Le gouvernement, à travers le ministère des Transports, a multiplié les contrôles routiers. Mais les drames persistent. Les accidents mortels continuent de se produire.
Alors, les routes camerounaises continuent de vivre les drames. Et le dernier en date est survenu le dimanche 23 août 2026 à Sikoum. Localité située entre Douala et Edéa. Selon le bilan, il a fait 7 morts et 10 blessés, rapporté par les services de l’Hôpital régional annexe d’Edéa.
Aucun véhicule mis en fourrière
En effet, c’est un drame qui survient en pleine campagne spéciale de sécurité routière. Et du coup, les populations s’interrogent sur l’efficacité des mesures engagées pour réduire la mortalité sur les routes.
En fait, « je me demande bien à quoi nous servent ces contrôles routiers sur les axes principaux? Je vois que c’est tout sauf la prévention. J’ai vu les équipes de la prévention routière sur l’axe Bekoko-Sud-Ouest samedi dernier. Non seulement, il n’y avait aucun gendarme, ni policier. Mais les agents du ministère des Transports qui prenaient de l’argent aux automobilistes. Ils arrêtaient tout le monde et s’intéressaient aux pièces des véhicules », relate Nestor Akam, habitant de Bekoko.

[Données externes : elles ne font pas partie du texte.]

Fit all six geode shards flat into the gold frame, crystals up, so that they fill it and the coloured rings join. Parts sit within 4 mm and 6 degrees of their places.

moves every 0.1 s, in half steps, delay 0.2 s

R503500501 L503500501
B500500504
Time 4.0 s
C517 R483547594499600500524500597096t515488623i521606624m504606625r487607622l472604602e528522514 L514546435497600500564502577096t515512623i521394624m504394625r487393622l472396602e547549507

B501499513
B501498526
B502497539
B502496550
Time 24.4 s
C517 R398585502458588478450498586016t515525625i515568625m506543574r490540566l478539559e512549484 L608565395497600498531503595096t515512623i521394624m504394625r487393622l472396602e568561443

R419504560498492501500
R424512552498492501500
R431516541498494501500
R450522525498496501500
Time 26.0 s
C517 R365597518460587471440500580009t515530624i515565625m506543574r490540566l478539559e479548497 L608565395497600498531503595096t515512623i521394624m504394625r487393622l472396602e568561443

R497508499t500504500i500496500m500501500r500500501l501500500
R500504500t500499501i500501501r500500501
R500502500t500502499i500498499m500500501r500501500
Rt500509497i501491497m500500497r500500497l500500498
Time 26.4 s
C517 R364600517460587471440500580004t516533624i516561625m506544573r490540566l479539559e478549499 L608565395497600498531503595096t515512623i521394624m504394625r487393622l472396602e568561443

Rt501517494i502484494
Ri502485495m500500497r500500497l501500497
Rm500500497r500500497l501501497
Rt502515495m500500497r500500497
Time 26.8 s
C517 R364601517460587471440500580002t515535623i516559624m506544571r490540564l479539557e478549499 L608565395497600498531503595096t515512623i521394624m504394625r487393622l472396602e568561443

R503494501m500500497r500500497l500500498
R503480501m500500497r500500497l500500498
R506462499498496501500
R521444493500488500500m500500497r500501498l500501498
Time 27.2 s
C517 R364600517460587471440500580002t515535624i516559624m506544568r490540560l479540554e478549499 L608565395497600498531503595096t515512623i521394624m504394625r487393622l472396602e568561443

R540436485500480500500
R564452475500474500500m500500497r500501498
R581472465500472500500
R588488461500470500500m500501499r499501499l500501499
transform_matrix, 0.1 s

Pour Olive Esson, « ces gens-là sont restés au petit carrefour non loin de Miondo Bar presque toute la journée de samedi 22 août 2026. Mais on n’a vu aucun véhicule mis en fourrière. Cela veut donc dire que les chauffeurs étaient en règle et les véhicules qui font le transport en bon état ? Je crois que le ministre des Transports fait du cinéma. Je trouve qu’il n’y a rien de sérieux, si ce n’est chercher de l’argent. Rien que », déclare cette riveraine.
Drame de Sikoum : les présumés assassins reconstituent les faits.
Le drame de Sikoum
En revenant sur la journée du dimanche 23 août 2026. Il faut retenir que l’accident s’est produit dans la matinée à Sikoum. Sur la route nationale nᵒ 3 (RN3) reliant Yaoundé et Douala. Selon les informations, un car d’une agence de voyages avait transporté des habitants d’un même quartier de Douala. Ces derniers revenaient de Bafia, en passant par Yaoundé, après avoir assisté à un deuil. Le car en question est entré en collision frontale avec un camion-benne.

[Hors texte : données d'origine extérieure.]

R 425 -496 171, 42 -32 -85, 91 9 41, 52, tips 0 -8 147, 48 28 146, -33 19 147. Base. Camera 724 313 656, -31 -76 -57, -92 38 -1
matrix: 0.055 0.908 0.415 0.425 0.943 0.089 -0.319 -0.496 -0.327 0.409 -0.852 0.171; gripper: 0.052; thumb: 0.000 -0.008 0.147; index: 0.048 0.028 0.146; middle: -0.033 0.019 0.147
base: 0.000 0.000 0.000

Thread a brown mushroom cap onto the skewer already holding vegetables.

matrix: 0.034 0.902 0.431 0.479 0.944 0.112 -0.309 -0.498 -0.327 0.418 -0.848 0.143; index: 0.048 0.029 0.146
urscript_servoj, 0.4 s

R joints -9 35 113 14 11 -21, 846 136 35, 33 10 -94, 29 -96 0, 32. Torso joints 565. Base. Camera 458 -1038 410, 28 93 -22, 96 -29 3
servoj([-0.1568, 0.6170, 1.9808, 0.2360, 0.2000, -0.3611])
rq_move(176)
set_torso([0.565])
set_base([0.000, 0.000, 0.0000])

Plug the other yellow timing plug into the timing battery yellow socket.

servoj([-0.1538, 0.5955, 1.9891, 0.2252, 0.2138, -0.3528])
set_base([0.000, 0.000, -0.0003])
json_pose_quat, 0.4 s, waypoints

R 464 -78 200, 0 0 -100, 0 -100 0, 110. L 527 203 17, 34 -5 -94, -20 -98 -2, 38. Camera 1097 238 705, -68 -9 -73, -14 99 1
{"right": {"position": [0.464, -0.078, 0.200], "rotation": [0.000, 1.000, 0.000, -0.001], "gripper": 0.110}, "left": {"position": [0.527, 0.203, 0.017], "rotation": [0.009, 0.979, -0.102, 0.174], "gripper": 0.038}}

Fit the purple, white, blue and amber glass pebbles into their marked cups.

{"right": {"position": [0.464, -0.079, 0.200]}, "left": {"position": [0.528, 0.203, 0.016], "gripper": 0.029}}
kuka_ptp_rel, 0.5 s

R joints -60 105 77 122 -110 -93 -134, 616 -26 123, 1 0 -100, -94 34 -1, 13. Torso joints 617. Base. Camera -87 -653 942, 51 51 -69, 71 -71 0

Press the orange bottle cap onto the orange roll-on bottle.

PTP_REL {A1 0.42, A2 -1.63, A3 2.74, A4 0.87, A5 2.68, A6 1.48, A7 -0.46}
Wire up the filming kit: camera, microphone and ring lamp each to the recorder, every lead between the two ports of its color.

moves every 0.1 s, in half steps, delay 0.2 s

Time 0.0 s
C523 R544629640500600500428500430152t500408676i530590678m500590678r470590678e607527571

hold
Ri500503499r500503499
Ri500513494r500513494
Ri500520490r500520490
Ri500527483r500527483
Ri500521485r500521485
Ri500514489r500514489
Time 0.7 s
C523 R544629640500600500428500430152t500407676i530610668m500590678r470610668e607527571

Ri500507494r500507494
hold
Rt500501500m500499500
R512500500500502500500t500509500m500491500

En effet, les informations fournies par Mme la déléguée départementale des Transports de la Sanaga-Maritime sont plus précises. « Le chauffeur du car se serait endormi au volant. Le véhicule aurait alors dévié de sa trajectoire avant de percuter le camion qui circulait en sens inverse. Les dix-sept victimes se trouvaient toutes à bord du car », va expliquer Esther Ngo Yemba.

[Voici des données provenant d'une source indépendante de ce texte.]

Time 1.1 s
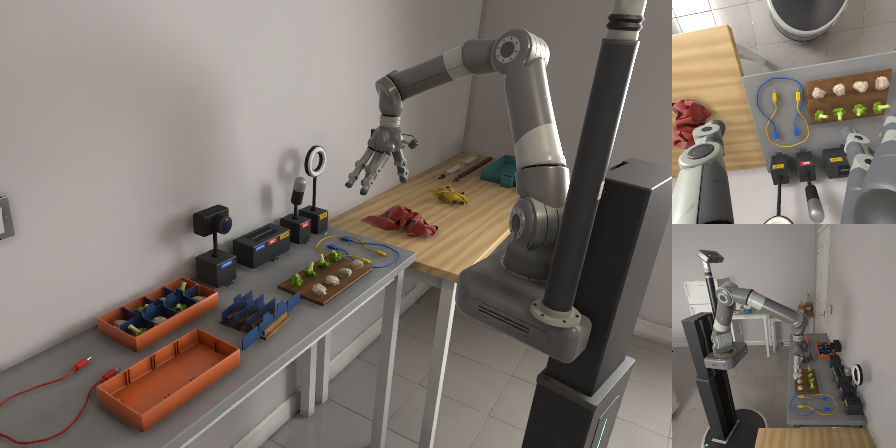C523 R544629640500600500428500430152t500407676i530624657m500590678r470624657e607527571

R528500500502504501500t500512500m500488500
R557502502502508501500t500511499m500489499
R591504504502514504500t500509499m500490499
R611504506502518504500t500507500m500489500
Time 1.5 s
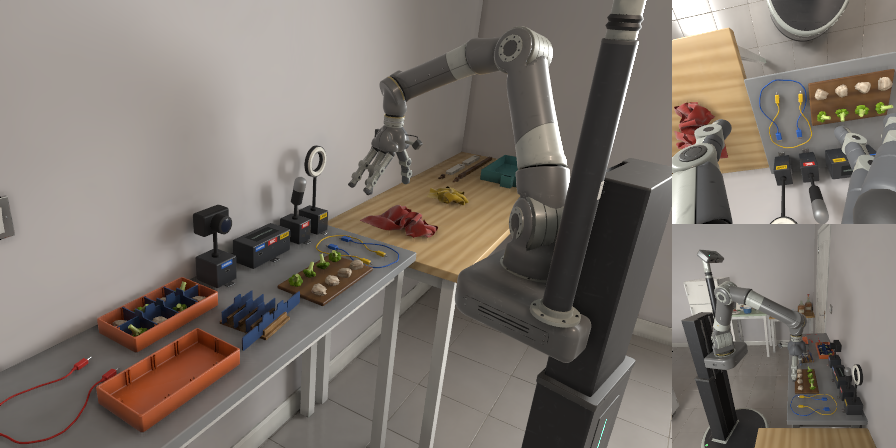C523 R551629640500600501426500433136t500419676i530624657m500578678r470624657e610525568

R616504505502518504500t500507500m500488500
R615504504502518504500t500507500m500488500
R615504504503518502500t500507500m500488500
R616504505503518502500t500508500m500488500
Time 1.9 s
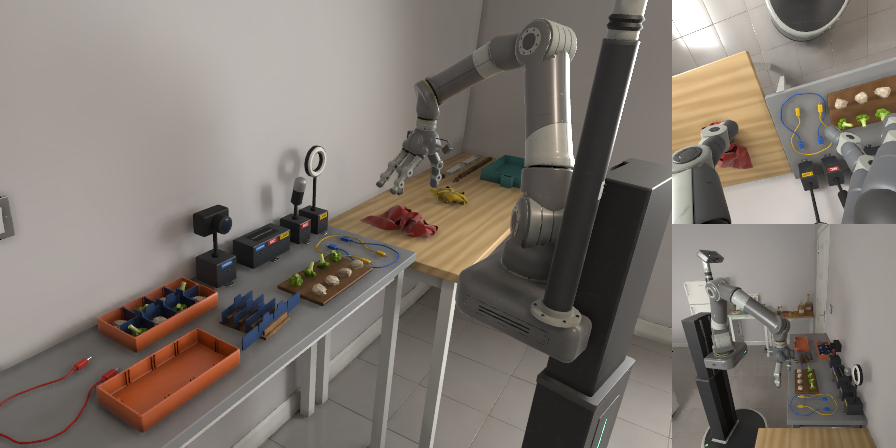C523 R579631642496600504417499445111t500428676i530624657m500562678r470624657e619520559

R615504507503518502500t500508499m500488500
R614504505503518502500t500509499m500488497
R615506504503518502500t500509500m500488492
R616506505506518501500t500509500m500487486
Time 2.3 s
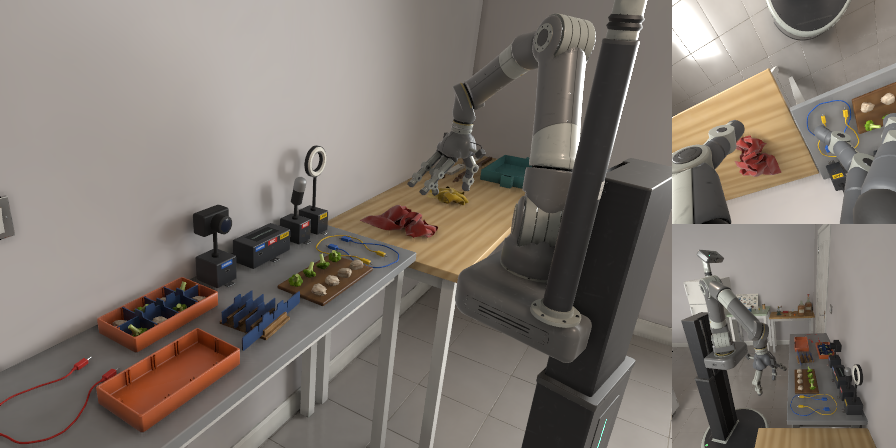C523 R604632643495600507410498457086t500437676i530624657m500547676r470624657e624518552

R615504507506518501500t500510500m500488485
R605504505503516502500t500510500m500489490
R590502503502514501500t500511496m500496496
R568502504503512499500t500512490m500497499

Et on l’a vu plus haut, le drame de Sikoum survient alors même que les pouvoirs publics se déploient sur le terrain. Ils ont engagé une campagne spéciale de prévention et de sécurité routières depuis le 25 juin 2026. Celle-ci va se poursuivre jusqu’au 30 septembre 2026.
En effet, l’opération est menée à l’échelle nationale. Et elle vise à limiter les accidents pendant la période des vacances et à l’approche de la rentrée scolaire. Seulement, le dispositif a été renforcé sur les axes les plus exposés.
23 morts en moins de deux semaines
Ainsi donc, à mi-parcours de la campagne, le ministère des Transports va relever 35 accidents sur certains axes routiers. Ils sont imputables au stationnement dangereux ou à l’usage abusif de véhicules de transport de marchandises diverses. Et dangereuses entre depuis le 1ᵉʳ juin 2026. Et la RN3, reliant Yaoundé à Douala, fait partie des principaux axes concernés.
Autre lieu et autre drame, Ndikinimeki. Ici, tout s’est produit dans la nuit du 13 au 14 août 2026, à Nomalé, dans l’arrondissement de Ndikinimeki. 16 personnes ont péri et une quarantaine ont été blessées dans la collision entre un bus de transport. Et un camion chargé de planches immobilisé sur la chaussée. En fait la succession de ces accidents montre que les risques auxquels sont exposés les usagers sont nombreux.
Seulement, le stationnement dangereux constitue une menace. Il faut ajouter à cela la fatigue des conducteurs, le comportement au volant, l’état des véhicules. Le respect des règles de transport et les conditions de circulation. Le cas de la RN3 est bien révélateur.
Ainsi, les drames de Nomalé et de Sikoum ont fait à eux seuls 23 morts en moins de deux semaines. Il faut ajouter à cela, des dizaines de blessés. Pour tout dire, certains axes demeurent particulièrement exposés. Et certains comportements continuent de produire des conséquences dramatiques.